Tri-State Gimme 5 Results
On Tuesday night, February 10, 2026, the Tri-State Gimme 5 draw in Vermont marked a notable return: 14 15 21 29 33 reappeared in the draw after a -day drought. In a system where combinations should surface roughly once every 1 in 575,757 draws, an absence of this length stands out for anyone tracking long-horizon frequency trends.
Winning numbers for 1 draw on February 10, 2026 in Vermont.
Draw times: Evening.
Our take on the Tri-State Gimme 5 results
February 10, 2026Tri-State Gimme 5 report — Tuesday night, February 10, 2026: 14 15 21 29 33 shows a notable pattern
On Tuesday night, February 10, 2026, the Tri-State Gimme 5 draw in Vermont marked a notable return: 14 15 21 29 33 reappeared in the draw after a -day drought. In a system where combinations should surface roughly once every 1 in 575,757 draws, an absence of this length stands out for anyone tracking long-horizon frequency trends.
Overview
On Tuesday night, February 10, 2026, the Tri-State Gimme 5 draw in Vermont marked a notable return: 14 15 21 29 33 reappeared in the draw after a -day drought.

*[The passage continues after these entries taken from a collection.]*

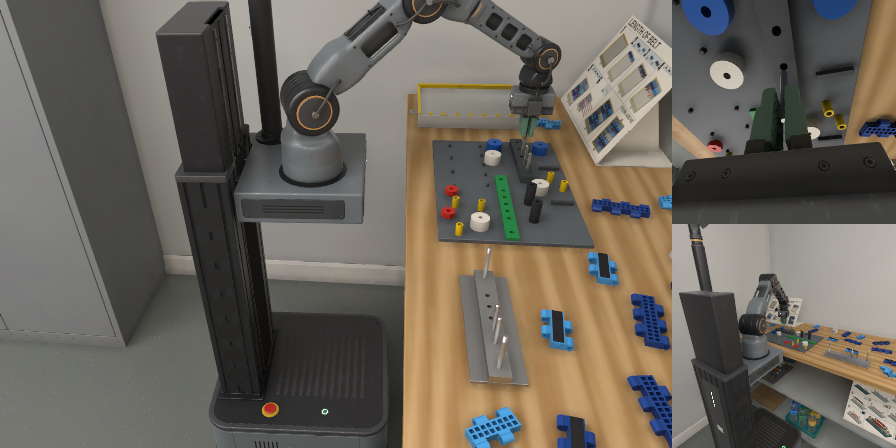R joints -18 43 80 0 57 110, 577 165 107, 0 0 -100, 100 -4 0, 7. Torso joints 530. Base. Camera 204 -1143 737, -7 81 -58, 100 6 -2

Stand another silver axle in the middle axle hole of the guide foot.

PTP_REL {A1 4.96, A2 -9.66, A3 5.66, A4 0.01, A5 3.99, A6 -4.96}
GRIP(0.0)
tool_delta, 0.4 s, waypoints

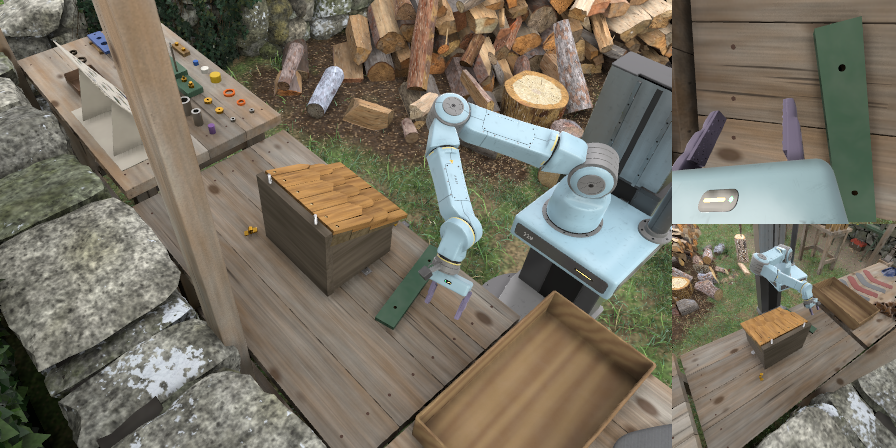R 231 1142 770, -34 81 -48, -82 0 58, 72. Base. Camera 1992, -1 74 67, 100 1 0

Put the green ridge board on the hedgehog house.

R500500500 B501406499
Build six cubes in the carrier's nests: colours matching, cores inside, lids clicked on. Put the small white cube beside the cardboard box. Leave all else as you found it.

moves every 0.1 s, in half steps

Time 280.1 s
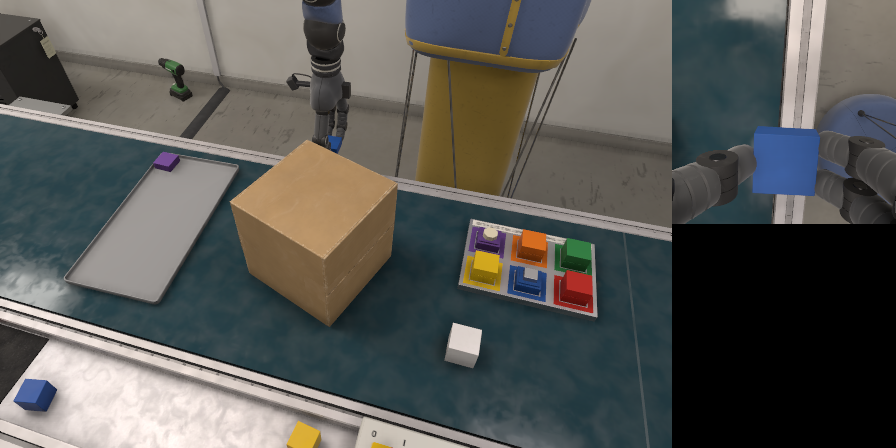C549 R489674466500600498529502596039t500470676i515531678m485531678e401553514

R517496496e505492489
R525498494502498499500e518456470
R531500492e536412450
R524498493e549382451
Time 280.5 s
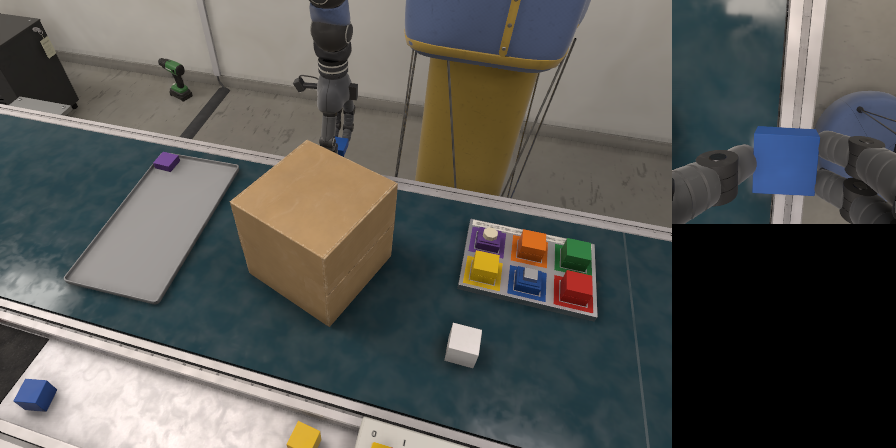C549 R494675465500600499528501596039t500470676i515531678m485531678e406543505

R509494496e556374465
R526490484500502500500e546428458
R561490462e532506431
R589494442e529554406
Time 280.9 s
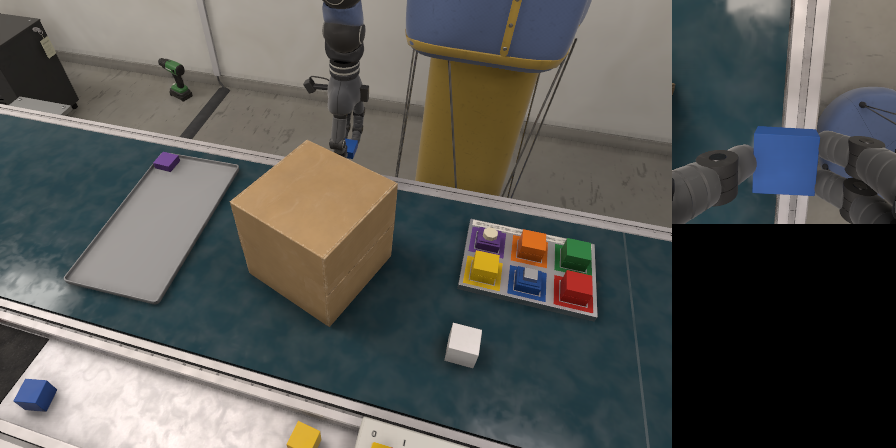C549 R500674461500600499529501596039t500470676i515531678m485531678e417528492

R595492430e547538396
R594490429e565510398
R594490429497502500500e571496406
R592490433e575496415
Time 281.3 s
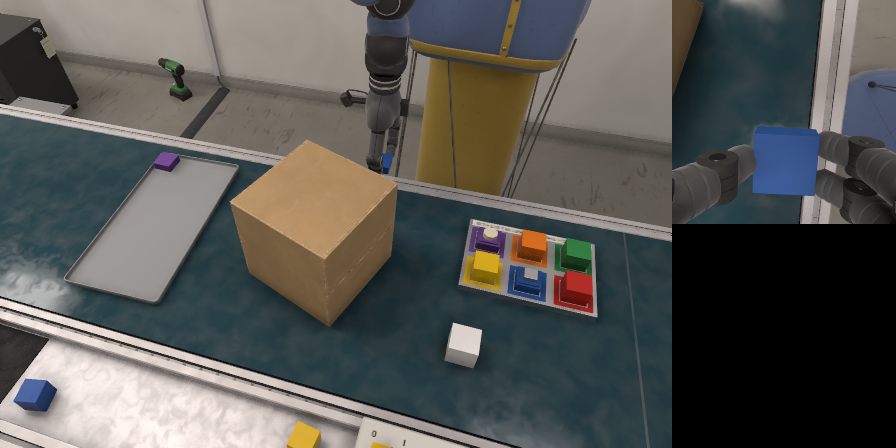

In a system where combinations should surface roughly once every 1 in 575,757 draws, an absence of this length stands out for anyone tracking long-horizon frequency trends.
Combo Profile
As a number shape, 14 15 21 29 33 shows 5 distinct numbers with no repeats in the numbers. The spread runs 14 to 33 (wide).
Why Droughts Matter
Deep gaps are best read as context, not forward-looking - they record variance across time. They offer context for distribution stability over time.
Data Notes
The approach: this analysis summarizes outcomes documented for Tuesday night, February 10, 2026 with comparison to long-run frequency baselines. The goal is context, not prediction.
From Stepzero
Importantly: these reports are built to keep a calm, evidence-first record as a reference point for continuity. The focus is long-horizon context.
Additional Context
Long-horizon tracking is the only reliable way to separate short-term noise from persistent drift. By logging each outcome against its expected cadence, the system builds a distribution profile that becomes more stable as the sample grows. Stability comes from the accumulation of entries. One draw alone does not define the pattern, but the record grows more reliable with each addition to the dataset.
Adding to the Long-Term Record
Across the long-term record, this draw contributes one more record entry to the historical dataset. The accumulation, not any single draw, builds reliability.